Dispersal of Deep-Sea Larvae from the Intra-American Seas: Simulations of Trajectories using Ocean Models

Abstract

Using data on ocean circulation with a Lagrangian larval transport model, we modeled the potential dispersal distances for seven species of bathyal invertebrates whose durations of larval life have been estimated from laboratory rearing, MOCNESS plankton sampling, spawning times, and recruitment. Species associated with methane seeps in the Gulf of Mexico and/or Barbados included the bivalve "Bathymodiolus" childressi, the gastropod Bathynerita naticoidea, the siboglinid polychaete tube worm Lamellibrachia luymesi, and the asteroid Sclerasterias tanneri. Non-seep species included the echinoids Cidaris blakei and Stylocidaris lineata from sedimented slopes in the Bahamas and the wood-dwelling sipunculan Phascolosoma turnerae, found in Barbados, the Bahamas, and the Gulf of Mexico.
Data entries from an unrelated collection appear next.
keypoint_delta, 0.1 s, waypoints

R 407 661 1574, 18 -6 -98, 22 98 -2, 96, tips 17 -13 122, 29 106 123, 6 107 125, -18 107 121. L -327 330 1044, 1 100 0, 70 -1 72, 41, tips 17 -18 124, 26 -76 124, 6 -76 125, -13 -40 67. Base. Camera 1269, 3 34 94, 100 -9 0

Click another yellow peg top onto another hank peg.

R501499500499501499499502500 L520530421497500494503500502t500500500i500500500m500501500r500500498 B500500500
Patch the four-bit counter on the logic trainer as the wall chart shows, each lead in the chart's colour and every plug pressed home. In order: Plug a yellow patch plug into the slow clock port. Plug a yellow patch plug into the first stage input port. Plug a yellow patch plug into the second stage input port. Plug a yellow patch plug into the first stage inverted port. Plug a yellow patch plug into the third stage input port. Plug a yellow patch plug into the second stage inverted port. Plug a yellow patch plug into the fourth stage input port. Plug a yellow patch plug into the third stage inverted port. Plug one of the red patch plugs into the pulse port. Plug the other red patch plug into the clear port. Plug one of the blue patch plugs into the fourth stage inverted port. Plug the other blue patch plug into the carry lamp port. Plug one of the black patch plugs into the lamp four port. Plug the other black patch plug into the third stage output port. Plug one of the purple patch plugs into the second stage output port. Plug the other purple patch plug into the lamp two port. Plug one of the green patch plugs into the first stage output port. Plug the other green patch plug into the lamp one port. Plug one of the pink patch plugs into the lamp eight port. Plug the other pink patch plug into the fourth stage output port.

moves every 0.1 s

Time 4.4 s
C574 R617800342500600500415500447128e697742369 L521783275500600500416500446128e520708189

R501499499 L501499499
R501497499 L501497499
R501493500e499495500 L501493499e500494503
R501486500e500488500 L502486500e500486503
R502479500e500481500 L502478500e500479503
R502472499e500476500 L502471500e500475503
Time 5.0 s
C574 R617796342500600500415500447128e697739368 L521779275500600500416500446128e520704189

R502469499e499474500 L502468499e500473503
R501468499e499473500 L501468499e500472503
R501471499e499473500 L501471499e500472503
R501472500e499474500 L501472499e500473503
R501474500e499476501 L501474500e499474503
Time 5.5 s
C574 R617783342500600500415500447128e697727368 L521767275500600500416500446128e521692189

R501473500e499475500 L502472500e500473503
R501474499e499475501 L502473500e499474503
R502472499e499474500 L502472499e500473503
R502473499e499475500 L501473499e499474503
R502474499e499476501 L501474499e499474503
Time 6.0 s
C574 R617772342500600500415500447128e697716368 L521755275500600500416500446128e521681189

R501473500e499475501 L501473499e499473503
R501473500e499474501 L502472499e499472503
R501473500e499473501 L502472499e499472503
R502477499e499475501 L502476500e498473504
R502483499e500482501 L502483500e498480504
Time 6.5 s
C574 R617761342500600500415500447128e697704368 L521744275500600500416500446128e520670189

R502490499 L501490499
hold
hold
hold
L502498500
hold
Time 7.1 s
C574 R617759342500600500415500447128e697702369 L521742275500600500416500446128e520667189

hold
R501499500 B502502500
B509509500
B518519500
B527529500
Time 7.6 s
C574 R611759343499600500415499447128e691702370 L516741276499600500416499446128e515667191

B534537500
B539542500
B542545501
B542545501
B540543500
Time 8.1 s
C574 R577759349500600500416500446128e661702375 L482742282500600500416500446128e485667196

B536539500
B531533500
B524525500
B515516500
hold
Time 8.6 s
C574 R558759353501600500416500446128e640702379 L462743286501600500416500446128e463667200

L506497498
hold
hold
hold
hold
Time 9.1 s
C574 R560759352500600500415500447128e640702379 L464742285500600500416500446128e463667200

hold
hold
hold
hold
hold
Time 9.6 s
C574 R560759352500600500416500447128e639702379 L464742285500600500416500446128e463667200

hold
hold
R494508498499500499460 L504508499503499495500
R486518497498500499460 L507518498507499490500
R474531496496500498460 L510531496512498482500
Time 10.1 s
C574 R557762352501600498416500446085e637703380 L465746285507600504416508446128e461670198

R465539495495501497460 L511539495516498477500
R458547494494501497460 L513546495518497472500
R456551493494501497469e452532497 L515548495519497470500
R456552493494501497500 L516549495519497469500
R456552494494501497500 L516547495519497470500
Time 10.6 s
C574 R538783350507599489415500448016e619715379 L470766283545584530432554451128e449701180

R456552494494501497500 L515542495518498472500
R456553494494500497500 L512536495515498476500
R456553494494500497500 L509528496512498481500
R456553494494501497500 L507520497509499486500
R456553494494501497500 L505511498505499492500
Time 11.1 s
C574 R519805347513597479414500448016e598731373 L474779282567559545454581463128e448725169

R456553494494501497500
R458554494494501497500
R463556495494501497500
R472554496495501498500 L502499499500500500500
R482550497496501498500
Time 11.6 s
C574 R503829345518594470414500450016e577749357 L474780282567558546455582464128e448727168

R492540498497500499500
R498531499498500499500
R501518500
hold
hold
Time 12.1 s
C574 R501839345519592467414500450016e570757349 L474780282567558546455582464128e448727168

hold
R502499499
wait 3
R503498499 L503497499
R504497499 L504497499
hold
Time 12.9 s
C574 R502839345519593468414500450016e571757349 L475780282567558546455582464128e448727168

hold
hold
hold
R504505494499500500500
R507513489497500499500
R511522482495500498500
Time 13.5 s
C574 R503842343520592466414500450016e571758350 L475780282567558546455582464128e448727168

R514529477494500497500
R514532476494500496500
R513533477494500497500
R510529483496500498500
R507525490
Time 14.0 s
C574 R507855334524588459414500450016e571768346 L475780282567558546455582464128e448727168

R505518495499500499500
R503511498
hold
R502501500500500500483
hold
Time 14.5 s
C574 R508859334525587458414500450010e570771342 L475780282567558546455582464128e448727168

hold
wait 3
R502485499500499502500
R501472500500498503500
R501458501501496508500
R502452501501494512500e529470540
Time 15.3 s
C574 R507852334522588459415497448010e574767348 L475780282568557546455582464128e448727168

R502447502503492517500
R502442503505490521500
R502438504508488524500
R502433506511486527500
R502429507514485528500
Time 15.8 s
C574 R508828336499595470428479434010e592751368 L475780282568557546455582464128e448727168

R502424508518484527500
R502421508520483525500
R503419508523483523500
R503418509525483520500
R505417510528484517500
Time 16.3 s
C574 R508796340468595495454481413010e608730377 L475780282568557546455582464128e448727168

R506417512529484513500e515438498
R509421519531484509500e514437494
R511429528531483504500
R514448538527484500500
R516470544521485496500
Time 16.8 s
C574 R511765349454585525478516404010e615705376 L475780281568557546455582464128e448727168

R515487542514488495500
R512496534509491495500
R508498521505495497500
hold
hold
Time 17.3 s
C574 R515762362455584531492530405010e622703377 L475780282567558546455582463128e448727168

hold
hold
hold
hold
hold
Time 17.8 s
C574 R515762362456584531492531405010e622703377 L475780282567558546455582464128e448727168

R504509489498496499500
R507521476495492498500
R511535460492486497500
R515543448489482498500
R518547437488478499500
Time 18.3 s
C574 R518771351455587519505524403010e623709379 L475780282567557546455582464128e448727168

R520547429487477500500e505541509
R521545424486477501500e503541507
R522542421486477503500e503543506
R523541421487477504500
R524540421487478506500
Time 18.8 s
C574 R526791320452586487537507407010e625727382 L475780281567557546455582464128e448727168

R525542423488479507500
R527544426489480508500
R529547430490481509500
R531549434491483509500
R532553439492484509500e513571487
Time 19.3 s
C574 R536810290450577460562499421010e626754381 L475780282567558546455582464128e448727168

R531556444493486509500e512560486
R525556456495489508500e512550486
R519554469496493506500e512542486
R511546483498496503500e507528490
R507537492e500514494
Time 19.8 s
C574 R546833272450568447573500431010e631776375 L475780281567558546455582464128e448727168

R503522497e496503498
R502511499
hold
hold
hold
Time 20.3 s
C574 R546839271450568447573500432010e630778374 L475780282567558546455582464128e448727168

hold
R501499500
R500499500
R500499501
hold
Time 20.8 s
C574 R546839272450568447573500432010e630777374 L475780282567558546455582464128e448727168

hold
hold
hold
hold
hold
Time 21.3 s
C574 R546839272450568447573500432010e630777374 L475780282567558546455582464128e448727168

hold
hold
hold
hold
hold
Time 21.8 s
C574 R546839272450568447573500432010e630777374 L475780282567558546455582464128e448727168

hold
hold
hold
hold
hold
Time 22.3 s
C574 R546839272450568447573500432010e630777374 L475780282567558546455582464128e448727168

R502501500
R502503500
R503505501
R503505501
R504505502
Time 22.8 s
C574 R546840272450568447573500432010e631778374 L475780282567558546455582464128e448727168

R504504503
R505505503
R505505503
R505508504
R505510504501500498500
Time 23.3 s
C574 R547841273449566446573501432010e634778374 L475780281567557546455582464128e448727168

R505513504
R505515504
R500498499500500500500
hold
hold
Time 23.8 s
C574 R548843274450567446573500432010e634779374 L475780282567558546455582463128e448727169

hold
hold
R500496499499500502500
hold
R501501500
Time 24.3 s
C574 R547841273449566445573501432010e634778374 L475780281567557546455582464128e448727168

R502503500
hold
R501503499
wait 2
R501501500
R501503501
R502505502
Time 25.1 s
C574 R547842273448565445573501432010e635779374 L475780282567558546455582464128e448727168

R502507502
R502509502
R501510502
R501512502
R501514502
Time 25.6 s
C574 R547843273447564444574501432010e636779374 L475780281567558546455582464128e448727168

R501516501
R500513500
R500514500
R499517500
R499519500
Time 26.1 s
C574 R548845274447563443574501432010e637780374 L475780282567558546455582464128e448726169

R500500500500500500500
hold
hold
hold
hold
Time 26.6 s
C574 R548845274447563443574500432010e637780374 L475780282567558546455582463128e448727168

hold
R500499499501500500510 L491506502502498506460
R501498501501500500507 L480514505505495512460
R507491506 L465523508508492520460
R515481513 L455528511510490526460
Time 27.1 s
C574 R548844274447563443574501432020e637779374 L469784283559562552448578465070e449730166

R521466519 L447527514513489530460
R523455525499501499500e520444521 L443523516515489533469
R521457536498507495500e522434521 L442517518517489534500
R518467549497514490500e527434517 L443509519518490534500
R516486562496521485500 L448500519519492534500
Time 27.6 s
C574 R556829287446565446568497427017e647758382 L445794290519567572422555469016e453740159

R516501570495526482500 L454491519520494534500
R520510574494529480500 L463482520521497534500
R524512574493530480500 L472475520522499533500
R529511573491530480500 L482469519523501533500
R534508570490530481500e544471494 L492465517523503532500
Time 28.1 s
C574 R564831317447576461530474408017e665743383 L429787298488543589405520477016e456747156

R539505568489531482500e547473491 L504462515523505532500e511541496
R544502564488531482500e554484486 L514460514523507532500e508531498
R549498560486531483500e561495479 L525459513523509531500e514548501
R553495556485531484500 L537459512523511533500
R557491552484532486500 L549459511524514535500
Durations of the planktonic larval stages ranged from 3 weeks in lecithotrophic tubeworms to more than 2 years in planktotrophic starfish. Planktotrophic sipunculan larvae from the northern Gulf of Mexico were capable of reaching the mid-Atlantic off Newfoundland, a distance of more than 3000 km, during a 7- to 14-month drifting period, but the proportion retained in the Gulf of Mexico varied significantly among years. Larvae drifting in the upper water column often had longer median dispersal distances than larvae drifting for the same amount of time below the permanent thermocline, although the shapes of the distance-frequency curves varied with depth only in the species with the longest larval trajectories. Even species drifting for >2 years did not cross the ocean in the North Atlantic Drift.